Utilities (ocs_ci/utility/)

Utilities should focus on INFO for user-facing operations:

import logging
import sys
from ocs_ci.framework import config
from ocs_ci.ocs.resources.storage_cluster import get_storage_cluster

logger = logging.getLogger(__name__)


def report_cluster_version():
    """
    Report OCS/ODF cluster version information

    Command-line utility to display cluster versions
    """
    logger.info("Collecting cluster version information...")

    try:
        storage_cluster = get_storage_cluster()
    except Exception as e:
        logger.error(f"Failed to get StorageCluster: {e}")
        sys.exit(1)

    logger.debug(f"StorageCluster object: {storage_cluster.name}")

    version_info = {
        'ODF': storage_cluster.get_odf_version(),
        'Ceph': storage_cluster.get_ceph_version(),
        'NooBaa': storage_cluster.get_noobaa_version(),
    }

    logger.info("=== Cluster Version Information ===")
    for component, version in version_info.items():
        logger.info(f"{component:15s}: {version}")

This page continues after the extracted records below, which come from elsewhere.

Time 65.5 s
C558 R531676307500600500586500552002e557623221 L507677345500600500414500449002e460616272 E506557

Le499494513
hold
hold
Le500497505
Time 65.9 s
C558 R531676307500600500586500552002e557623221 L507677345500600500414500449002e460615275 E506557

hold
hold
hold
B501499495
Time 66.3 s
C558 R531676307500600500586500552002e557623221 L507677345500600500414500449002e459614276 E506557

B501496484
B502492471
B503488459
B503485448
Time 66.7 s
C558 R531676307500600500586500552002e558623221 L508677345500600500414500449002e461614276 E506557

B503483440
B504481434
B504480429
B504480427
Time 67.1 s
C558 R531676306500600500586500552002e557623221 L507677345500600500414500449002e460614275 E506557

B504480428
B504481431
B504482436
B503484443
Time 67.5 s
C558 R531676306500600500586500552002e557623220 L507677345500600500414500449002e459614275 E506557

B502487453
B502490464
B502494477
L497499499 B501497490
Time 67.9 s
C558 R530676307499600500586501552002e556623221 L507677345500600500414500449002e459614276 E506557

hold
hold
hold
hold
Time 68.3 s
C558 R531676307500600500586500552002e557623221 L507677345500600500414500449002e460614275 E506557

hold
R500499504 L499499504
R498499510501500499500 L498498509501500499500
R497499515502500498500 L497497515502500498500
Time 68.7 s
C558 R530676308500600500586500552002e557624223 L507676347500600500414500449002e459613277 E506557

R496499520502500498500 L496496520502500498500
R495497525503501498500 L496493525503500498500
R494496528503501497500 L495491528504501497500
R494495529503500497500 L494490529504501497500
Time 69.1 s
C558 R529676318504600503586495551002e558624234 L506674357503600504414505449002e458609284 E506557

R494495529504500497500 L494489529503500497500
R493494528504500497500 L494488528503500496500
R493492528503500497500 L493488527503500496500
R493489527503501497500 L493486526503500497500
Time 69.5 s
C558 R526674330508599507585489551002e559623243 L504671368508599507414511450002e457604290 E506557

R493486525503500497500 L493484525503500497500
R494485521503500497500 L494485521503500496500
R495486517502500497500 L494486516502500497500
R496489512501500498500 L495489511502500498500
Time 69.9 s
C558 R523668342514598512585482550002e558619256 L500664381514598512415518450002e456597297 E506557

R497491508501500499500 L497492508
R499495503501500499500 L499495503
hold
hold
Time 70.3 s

    logger.debug("Version reporting complete")


def cleanup_test_resources(namespace):
    """
    Cleanup test resources in namespace

    Args:
        namespace (str): Namespace to clean
    """
    logger.info(f"Starting cleanup of namespace: {namespace}")

    logger.info("Deleting PVCs...")
    pvcs = get_all_pvcs(namespace)
    logger.info(f"Found {len(pvcs)} PVCs")

    for pvc in pvcs:
        logger.debug(f"Deleting PVC: {pvc.name}")
        try:
            delete_pvc(pvc)
        except Exception as e:
            logger.warning(f"Failed to delete PVC {pvc.name}: {e}")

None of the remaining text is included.